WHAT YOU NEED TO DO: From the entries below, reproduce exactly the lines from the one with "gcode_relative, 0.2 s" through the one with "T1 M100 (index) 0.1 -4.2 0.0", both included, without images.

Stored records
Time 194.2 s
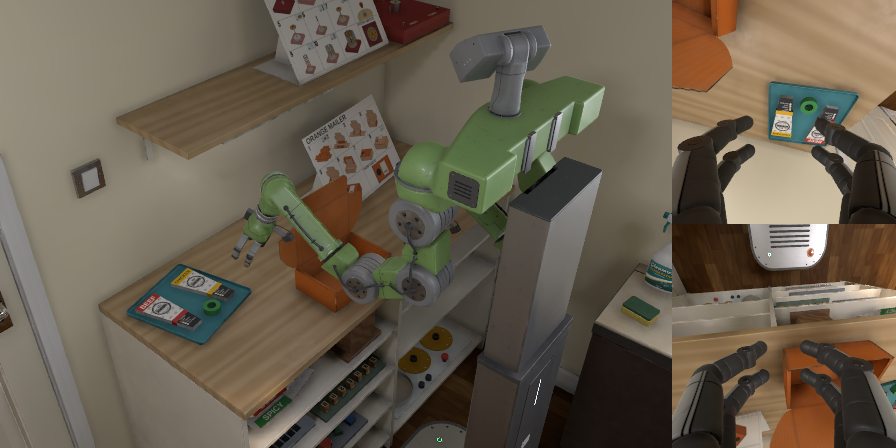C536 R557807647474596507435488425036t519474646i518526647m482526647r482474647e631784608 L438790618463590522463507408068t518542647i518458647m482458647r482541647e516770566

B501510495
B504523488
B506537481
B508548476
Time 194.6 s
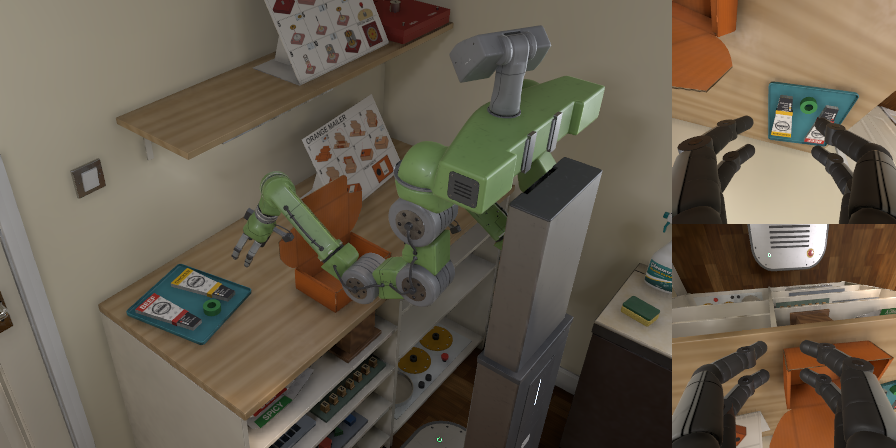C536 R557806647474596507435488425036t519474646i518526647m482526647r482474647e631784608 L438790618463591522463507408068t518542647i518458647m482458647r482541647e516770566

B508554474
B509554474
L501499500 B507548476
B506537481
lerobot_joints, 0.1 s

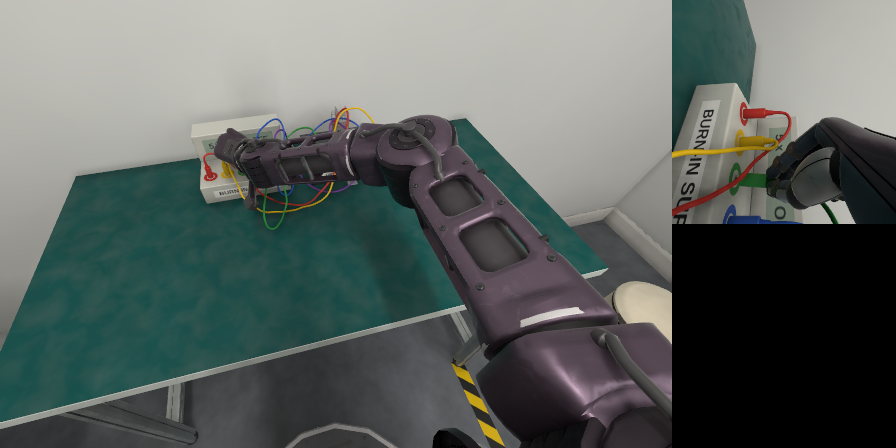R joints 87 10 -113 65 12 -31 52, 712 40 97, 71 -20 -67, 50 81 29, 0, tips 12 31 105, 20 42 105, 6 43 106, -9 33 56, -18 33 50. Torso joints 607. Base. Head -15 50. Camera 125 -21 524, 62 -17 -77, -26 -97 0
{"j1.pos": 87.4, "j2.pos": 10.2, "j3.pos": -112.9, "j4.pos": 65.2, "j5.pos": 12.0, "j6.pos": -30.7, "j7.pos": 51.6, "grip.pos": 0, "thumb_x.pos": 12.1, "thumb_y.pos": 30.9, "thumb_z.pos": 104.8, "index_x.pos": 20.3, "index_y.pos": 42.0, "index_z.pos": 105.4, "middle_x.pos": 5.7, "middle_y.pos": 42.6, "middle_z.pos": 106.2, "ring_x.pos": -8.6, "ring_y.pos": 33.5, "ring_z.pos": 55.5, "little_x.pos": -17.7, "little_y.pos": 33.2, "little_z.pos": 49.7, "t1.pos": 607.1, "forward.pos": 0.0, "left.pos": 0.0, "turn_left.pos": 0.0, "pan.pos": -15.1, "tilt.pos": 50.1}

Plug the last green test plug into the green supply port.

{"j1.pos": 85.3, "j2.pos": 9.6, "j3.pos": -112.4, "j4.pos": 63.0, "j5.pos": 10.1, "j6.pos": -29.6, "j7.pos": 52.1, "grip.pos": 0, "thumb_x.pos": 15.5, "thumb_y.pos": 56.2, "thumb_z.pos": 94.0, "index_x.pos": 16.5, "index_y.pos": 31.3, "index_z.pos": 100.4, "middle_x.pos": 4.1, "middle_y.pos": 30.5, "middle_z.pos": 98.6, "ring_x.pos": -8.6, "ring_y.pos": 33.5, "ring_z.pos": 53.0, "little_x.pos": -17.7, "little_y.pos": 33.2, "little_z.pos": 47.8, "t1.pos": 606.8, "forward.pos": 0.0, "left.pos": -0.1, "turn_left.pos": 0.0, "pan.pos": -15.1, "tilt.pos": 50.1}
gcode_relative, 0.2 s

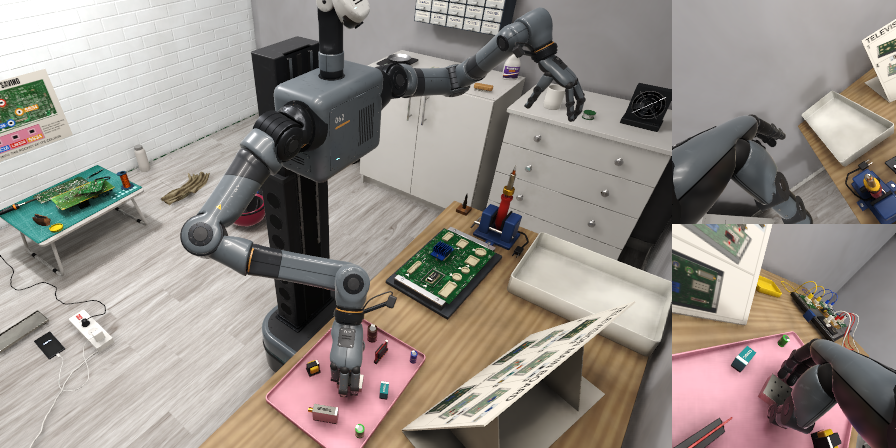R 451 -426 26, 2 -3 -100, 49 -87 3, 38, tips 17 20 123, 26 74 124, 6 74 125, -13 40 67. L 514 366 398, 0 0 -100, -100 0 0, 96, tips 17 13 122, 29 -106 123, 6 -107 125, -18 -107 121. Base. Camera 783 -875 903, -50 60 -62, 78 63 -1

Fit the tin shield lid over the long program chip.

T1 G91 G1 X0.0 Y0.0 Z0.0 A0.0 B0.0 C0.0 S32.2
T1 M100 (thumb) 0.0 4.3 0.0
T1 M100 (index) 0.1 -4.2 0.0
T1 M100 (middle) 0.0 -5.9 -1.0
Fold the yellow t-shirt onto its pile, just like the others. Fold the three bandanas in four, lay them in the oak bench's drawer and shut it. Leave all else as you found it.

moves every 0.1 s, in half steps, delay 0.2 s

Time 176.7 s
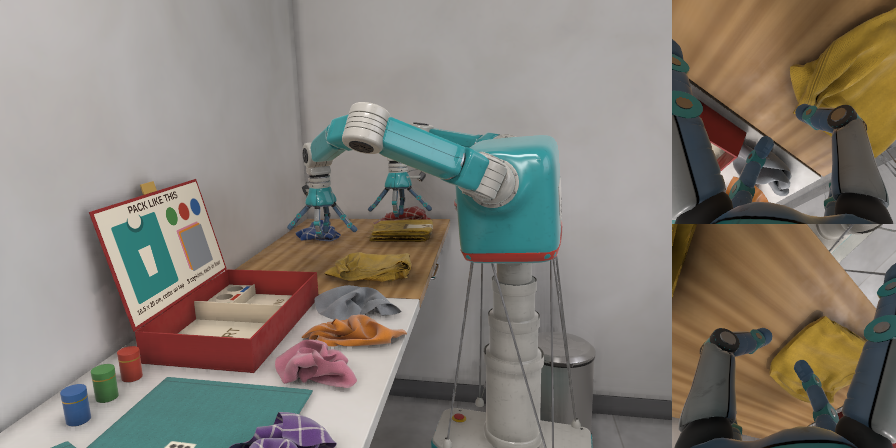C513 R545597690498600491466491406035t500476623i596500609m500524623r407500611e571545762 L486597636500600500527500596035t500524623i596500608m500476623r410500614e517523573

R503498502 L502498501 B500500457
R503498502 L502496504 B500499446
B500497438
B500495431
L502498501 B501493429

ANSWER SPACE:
gcode_relative, 0.2 s

R 451 -426 26, 2 -3 -100, 49 -87 3, 38, tips 17 20 123, 26 74 124, 6 74 125, -13 40 67. L 514 366 398, 0 0 -100, -100 0 0, 96, tips 17 13 122, 29 -106 123, 6 -107 125, -18 -107 121. Base. Camera 783 -875 903, -50 60 -62, 78 63 -1

Fit the tin shield lid over the long program chip.

T1 G91 G1 X0.0 Y0.0 Z0.0 A0.0 B0.0 C0.0 S32.2
T1 M100 (thumb) 0.0 4.3 0.0
T1 M100 (index) 0.1 -4.2 0.0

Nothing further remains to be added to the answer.